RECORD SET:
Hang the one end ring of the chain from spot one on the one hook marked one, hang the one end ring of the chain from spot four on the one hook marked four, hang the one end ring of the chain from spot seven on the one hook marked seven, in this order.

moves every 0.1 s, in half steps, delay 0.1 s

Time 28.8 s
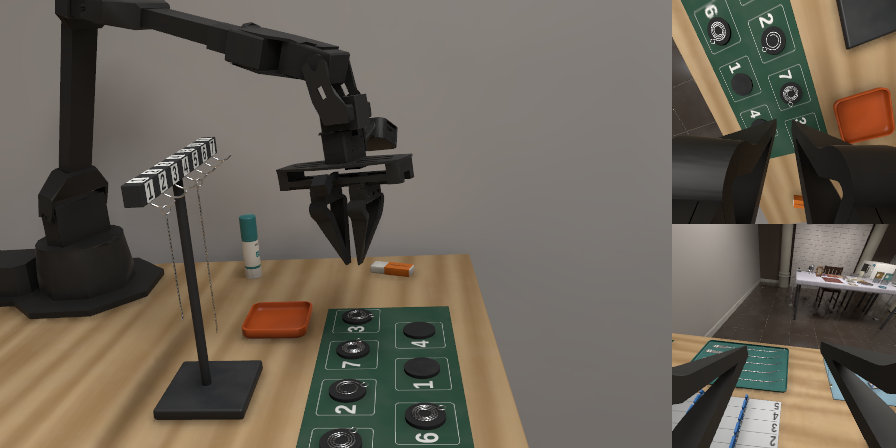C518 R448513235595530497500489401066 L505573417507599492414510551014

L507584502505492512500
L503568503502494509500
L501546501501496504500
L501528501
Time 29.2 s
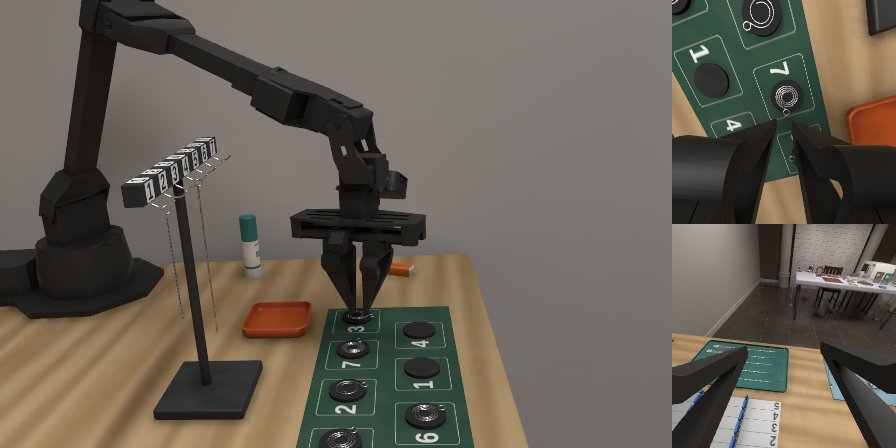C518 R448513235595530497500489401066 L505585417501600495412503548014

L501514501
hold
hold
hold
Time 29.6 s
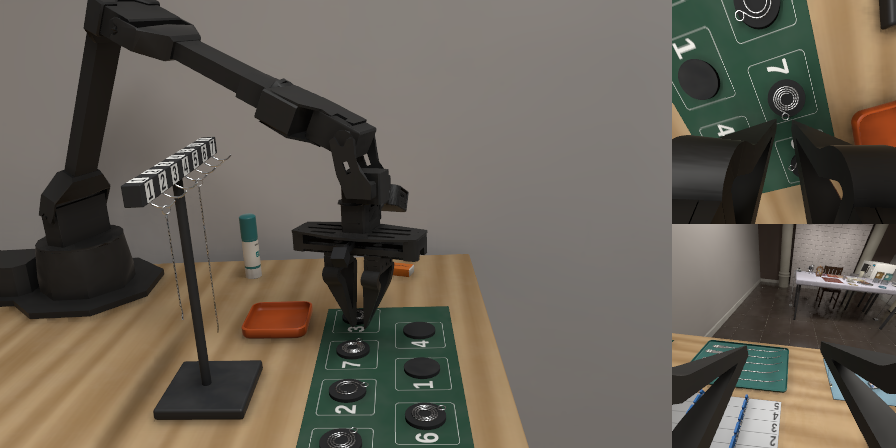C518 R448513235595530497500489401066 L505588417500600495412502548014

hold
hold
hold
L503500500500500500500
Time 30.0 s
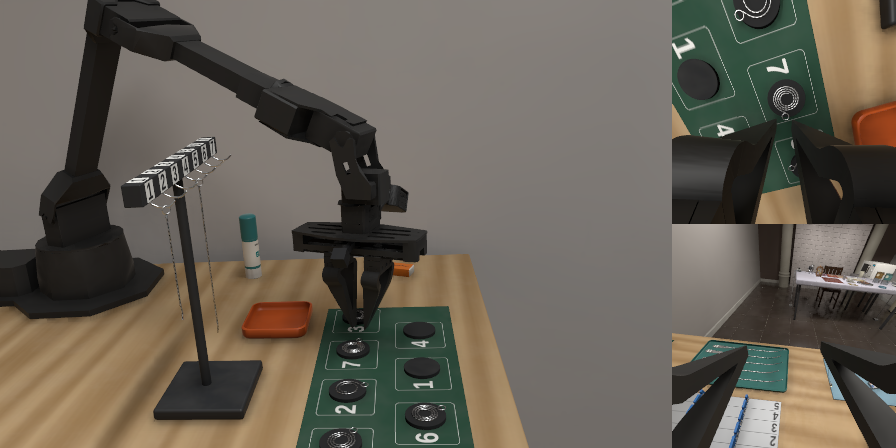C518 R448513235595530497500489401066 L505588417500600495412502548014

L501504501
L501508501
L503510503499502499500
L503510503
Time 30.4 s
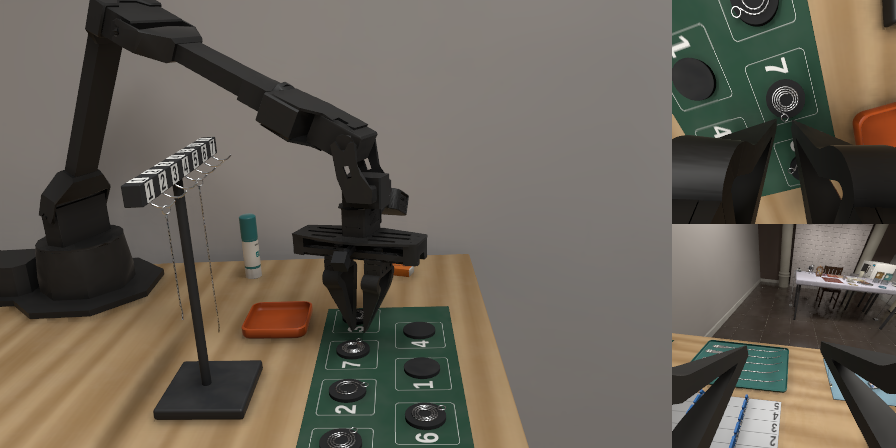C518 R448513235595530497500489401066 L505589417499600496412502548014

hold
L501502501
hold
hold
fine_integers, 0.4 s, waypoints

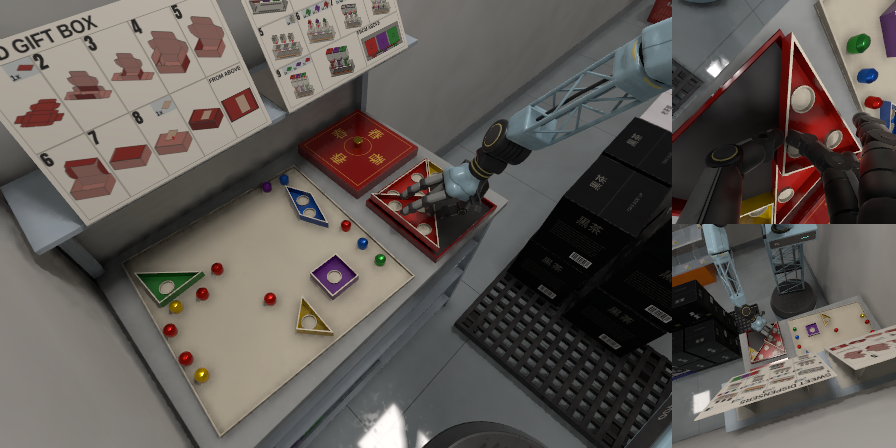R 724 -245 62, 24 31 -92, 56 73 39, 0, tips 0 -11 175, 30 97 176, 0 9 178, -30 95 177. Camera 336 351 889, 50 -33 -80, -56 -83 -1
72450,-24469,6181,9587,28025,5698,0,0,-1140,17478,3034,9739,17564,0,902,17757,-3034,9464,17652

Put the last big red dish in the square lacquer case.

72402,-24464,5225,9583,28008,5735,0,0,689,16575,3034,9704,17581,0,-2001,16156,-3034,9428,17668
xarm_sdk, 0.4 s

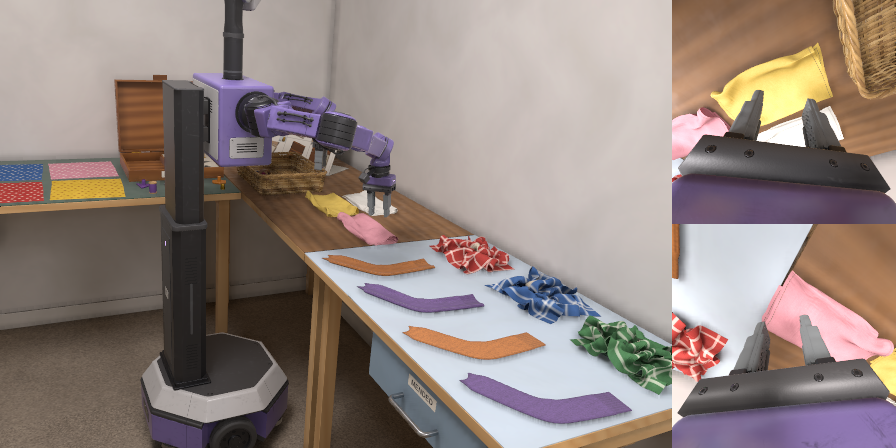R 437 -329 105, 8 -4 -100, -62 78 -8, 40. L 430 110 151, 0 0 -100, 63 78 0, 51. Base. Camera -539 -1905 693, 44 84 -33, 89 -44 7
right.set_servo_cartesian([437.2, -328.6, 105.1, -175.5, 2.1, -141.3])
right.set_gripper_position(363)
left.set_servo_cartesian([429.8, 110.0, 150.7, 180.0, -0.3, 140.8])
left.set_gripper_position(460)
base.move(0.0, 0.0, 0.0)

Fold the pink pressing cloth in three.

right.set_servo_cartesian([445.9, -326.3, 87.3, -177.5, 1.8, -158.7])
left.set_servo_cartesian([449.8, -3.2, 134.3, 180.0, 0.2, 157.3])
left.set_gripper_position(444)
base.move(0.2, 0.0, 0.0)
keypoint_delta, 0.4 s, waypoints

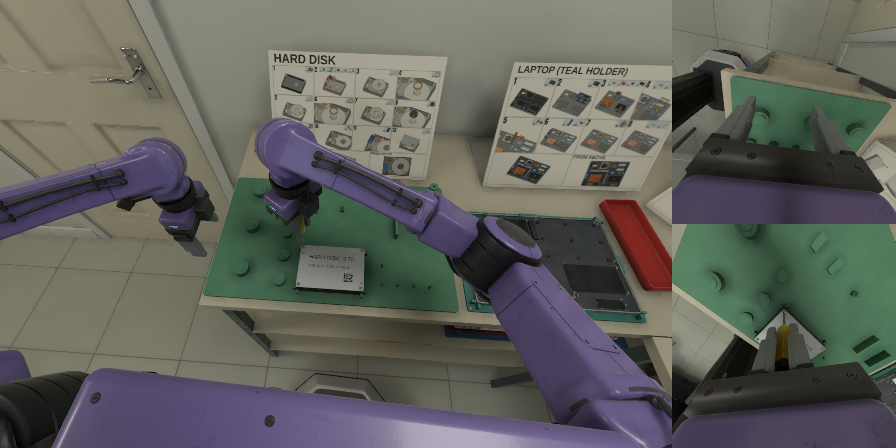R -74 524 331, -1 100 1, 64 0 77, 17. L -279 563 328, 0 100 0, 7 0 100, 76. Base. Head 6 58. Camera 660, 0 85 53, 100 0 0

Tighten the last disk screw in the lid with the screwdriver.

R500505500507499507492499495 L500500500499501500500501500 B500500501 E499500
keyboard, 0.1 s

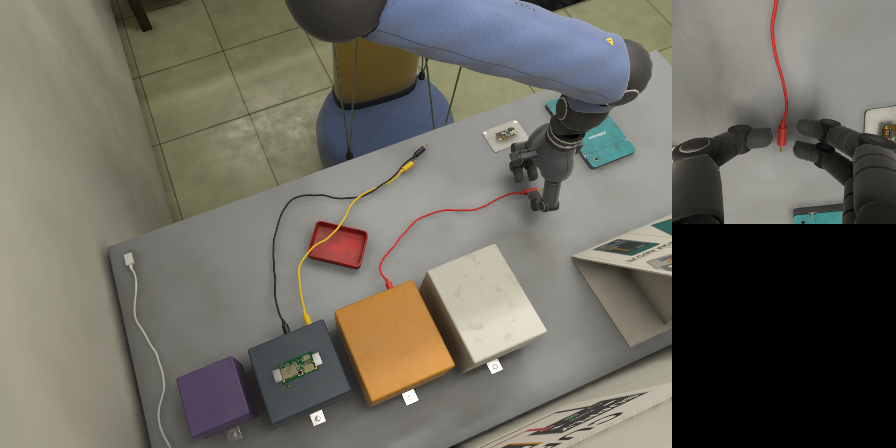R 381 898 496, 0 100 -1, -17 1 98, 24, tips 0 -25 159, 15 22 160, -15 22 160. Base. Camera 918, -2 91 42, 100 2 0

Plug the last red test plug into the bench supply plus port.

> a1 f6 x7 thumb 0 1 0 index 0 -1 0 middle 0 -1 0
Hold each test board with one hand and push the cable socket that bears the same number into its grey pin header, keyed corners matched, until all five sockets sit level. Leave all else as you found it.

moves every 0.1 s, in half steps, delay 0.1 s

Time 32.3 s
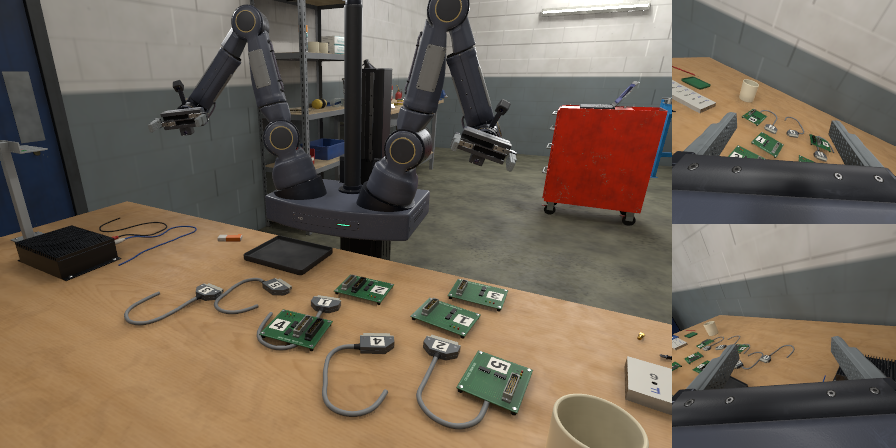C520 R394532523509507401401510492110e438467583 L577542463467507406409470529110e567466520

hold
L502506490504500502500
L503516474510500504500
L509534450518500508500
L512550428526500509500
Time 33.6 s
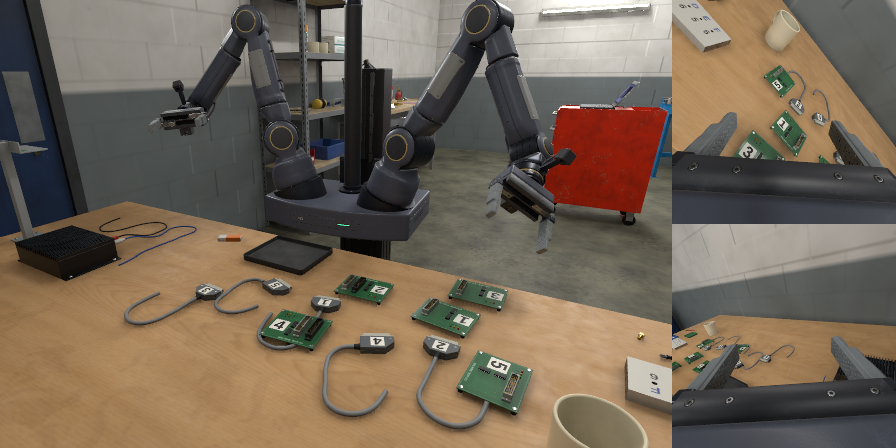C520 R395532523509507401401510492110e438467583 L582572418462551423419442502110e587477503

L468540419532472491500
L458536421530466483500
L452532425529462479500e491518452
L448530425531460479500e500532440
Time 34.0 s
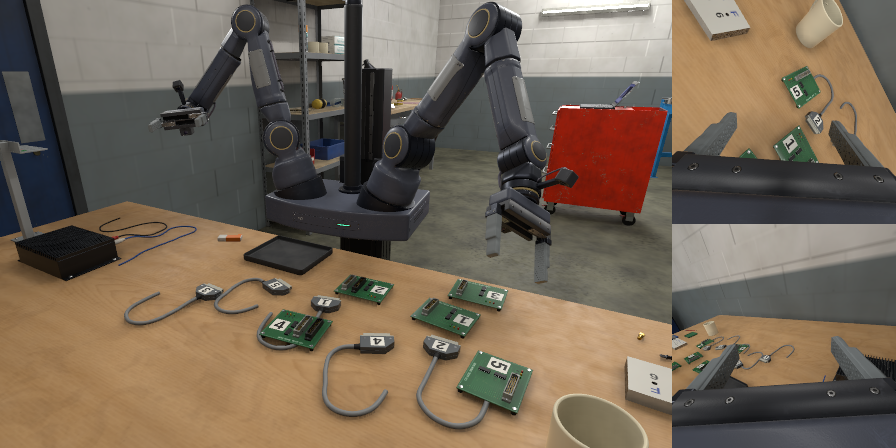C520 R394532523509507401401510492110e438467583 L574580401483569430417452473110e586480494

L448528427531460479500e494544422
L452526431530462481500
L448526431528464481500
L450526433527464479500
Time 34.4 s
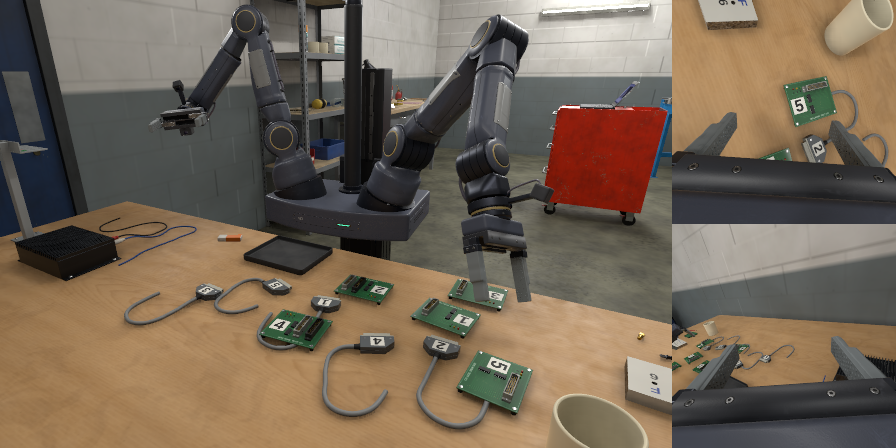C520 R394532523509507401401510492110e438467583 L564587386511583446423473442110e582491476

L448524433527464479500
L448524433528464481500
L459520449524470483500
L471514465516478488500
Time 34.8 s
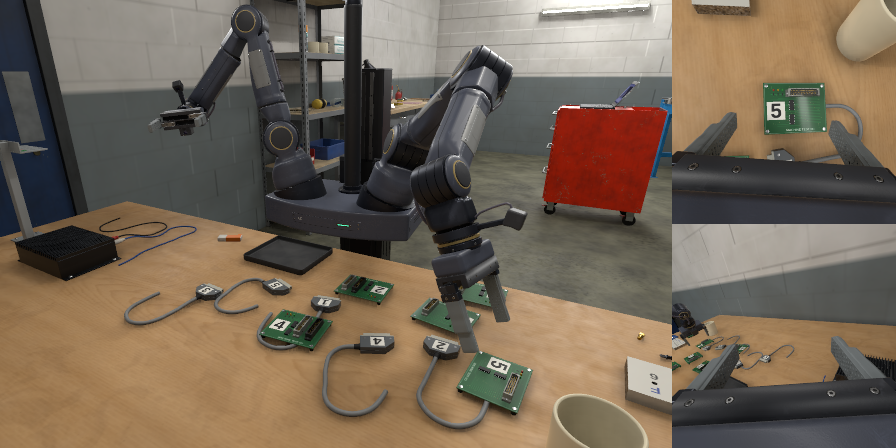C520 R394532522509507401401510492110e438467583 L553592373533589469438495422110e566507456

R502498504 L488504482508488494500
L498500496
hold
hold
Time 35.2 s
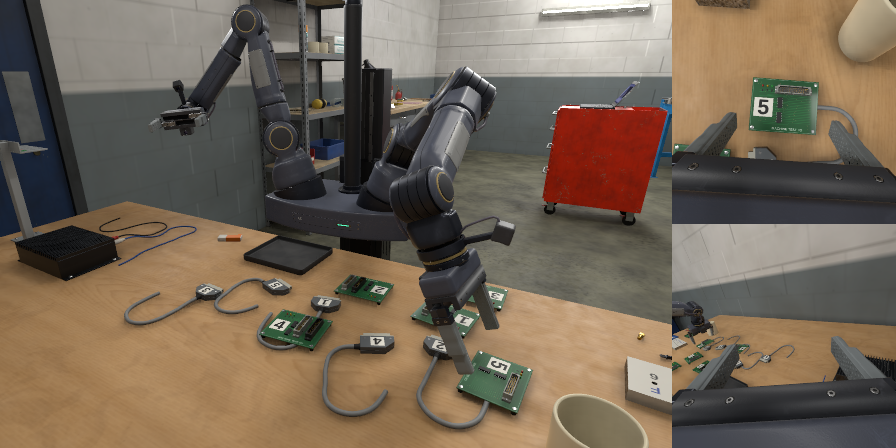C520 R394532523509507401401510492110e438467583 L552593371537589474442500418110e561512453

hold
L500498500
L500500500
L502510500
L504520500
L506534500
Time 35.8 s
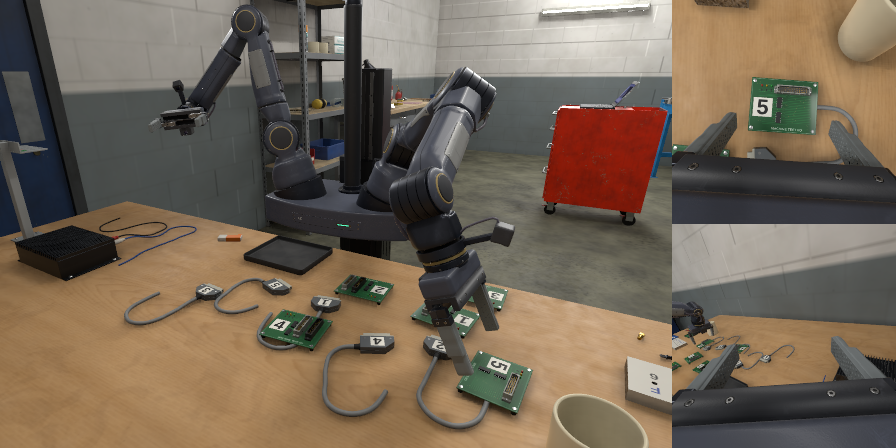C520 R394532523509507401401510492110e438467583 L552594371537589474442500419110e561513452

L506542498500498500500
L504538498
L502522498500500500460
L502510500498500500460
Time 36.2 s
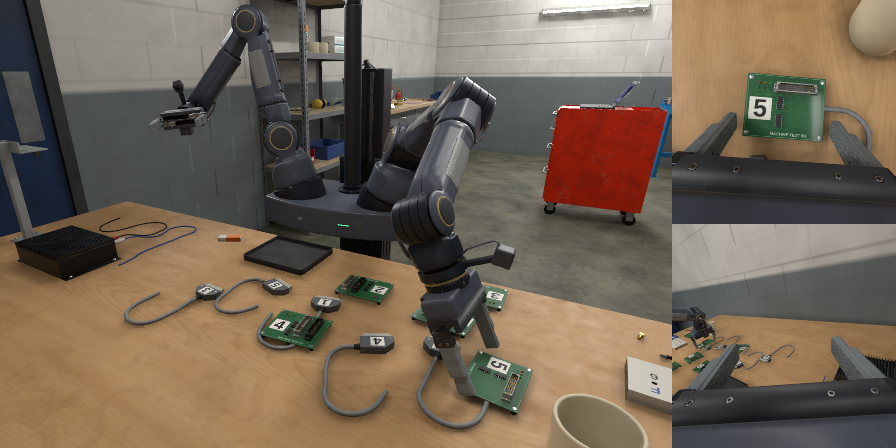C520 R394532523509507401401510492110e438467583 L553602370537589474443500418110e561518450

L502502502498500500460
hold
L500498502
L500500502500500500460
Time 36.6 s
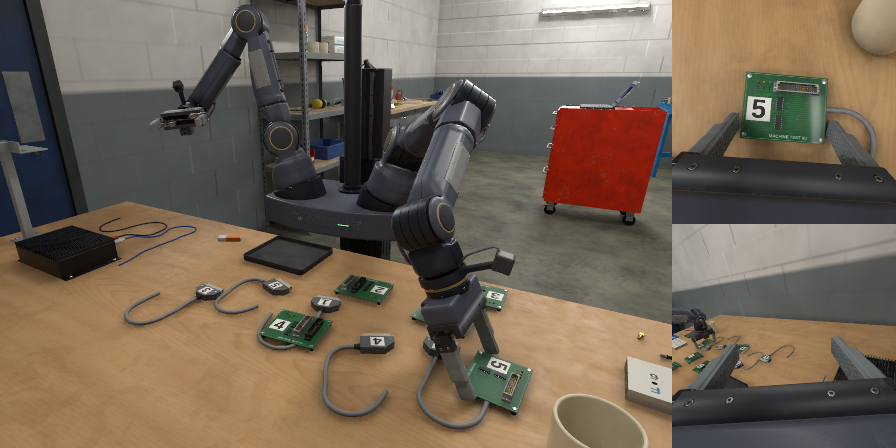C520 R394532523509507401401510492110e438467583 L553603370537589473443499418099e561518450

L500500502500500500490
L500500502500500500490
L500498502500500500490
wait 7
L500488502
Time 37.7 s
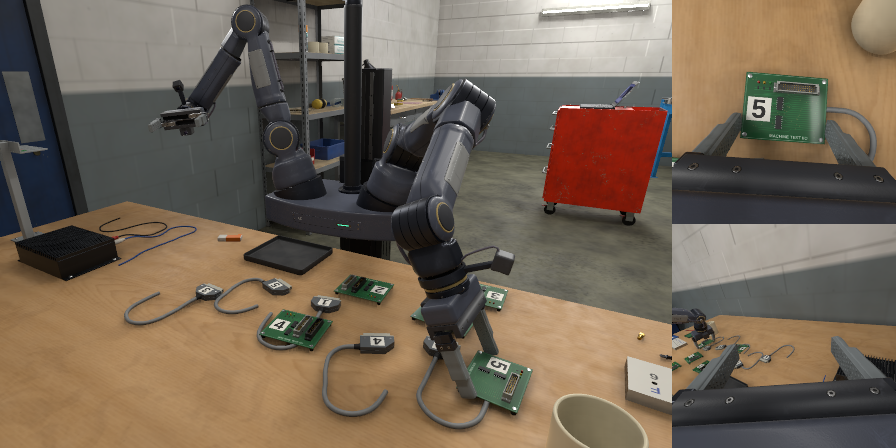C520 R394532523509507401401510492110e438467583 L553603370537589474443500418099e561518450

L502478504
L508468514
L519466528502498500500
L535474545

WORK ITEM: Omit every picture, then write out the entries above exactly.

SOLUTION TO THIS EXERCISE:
Hang the one end ring of the chain from spot one on the one hook marked one, hang the one end ring of the chain from spot four on the one hook marked four, hang the one end ring of the chain from spot seven on the one hook marked seven, in this order.

moves every 0.1 s, in half steps, delay 0.1 s

Time 28.8 s
C518 R448513235595530497500489401066 L505573417507599492414510551014

L507584502505492512500
L503568503502494509500
L501546501501496504500
L501528501
Time 29.2 s
C518 R448513235595530497500489401066 L505585417501600495412503548014

L501514501
hold
hold
hold
Time 29.6 s
C518 R448513235595530497500489401066 L505588417500600495412502548014

hold
hold
hold
L503500500500500500500
Time 30.0 s
C518 R448513235595530497500489401066 L505588417500600495412502548014

L501504501
L501508501
L503510503499502499500
L503510503
Time 30.4 s
C518 R448513235595530497500489401066 L505589417499600496412502548014

hold
L501502501
hold
hold
fine_integers, 0.4 s, waypoints

R 724 -245 62, 24 31 -92, 56 73 39, 0, tips 0 -11 175, 30 97 176, 0 9 178, -30 95 177. Camera 336 351 889, 50 -33 -80, -56 -83 -1
72450,-24469,6181,9587,28025,5698,0,0,-1140,17478,3034,9739,17564,0,902,17757,-3034,9464,17652

Put the last big red dish in the square lacquer case.

72402,-24464,5225,9583,28008,5735,0,0,689,16575,3034,9704,17581,0,-2001,16156,-3034,9428,17668
xarm_sdk, 0.4 s

R 437 -329 105, 8 -4 -100, -62 78 -8, 40. L 430 110 151, 0 0 -100, 63 78 0, 51. Base. Camera -539 -1905 693, 44 84 -33, 89 -44 7
right.set_servo_cartesian([437.2, -328.6, 105.1, -175.5, 2.1, -141.3])
right.set_gripper_position(363)
left.set_servo_cartesian([429.8, 110.0, 150.7, 180.0, -0.3, 140.8])
left.set_gripper_position(460)
base.move(0.0, 0.0, 0.0)

Fold the pink pressing cloth in three.

right.set_servo_cartesian([445.9, -326.3, 87.3, -177.5, 1.8, -158.7])
left.set_servo_cartesian([449.8, -3.2, 134.3, 180.0, 0.2, 157.3])
left.set_gripper_position(444)
base.move(0.2, 0.0, 0.0)
keypoint_delta, 0.4 s, waypoints

R -74 524 331, -1 100 1, 64 0 77, 17. L -279 563 328, 0 100 0, 7 0 100, 76. Base. Head 6 58. Camera 660, 0 85 53, 100 0 0

Tighten the last disk screw in the lid with the screwdriver.

R500505500507499507492499495 L500500500499501500500501500 B500500501 E499500
keyboard, 0.1 s

R 381 898 496, 0 100 -1, -17 1 98, 24, tips 0 -25 159, 15 22 160, -15 22 160. Base. Camera 918, -2 91 42, 100 2 0

Plug the last red test plug into the bench supply plus port.

> a1 f6 x7 thumb 0 1 0 index 0 -1 0 middle 0 -1 0
Hold each test board with one hand and push the cable socket that bears the same number into its grey pin header, keyed corners matched, until all five sockets sit level. Leave all else as you found it.

moves every 0.1 s, in half steps, delay 0.1 s

Time 32.3 s
C520 R394532523509507401401510492110e438467583 L577542463467507406409470529110e567466520

hold
L502506490504500502500
L503516474510500504500
L509534450518500508500
L512550428526500509500
Time 33.6 s
C520 R395532523509507401401510492110e438467583 L582572418462551423419442502110e587477503

L468540419532472491500
L458536421530466483500
L452532425529462479500e491518452
L448530425531460479500e500532440
Time 34.0 s
C520 R394532523509507401401510492110e438467583 L574580401483569430417452473110e586480494

L448528427531460479500e494544422
L452526431530462481500
L448526431528464481500
L450526433527464479500
Time 34.4 s
C520 R394532523509507401401510492110e438467583 L564587386511583446423473442110e582491476

L448524433527464479500
L448524433528464481500
L459520449524470483500
L471514465516478488500
Time 34.8 s
C520 R394532522509507401401510492110e438467583 L553592373533589469438495422110e566507456

R502498504 L488504482508488494500
L498500496
hold
hold
Time 35.2 s
C520 R394532523509507401401510492110e438467583 L552593371537589474442500418110e561512453

hold
L500498500
L500500500
L502510500
L504520500
L506534500
Time 35.8 s
C520 R394532523509507401401510492110e438467583 L552594371537589474442500419110e561513452

L506542498500498500500
L504538498
L502522498500500500460
L502510500498500500460
Time 36.2 s
C520 R394532523509507401401510492110e438467583 L553602370537589474443500418110e561518450

L502502502498500500460
hold
L500498502
L500500502500500500460
Time 36.6 s
C520 R394532523509507401401510492110e438467583 L553603370537589473443499418099e561518450

L500500502500500500490
L500500502500500500490
L500498502500500500490
wait 7
L500488502
Time 37.7 s
C520 R394532523509507401401510492110e438467583 L553603370537589474443500418099e561518450

L502478504
L508468514
L519466528502498500500
L535474545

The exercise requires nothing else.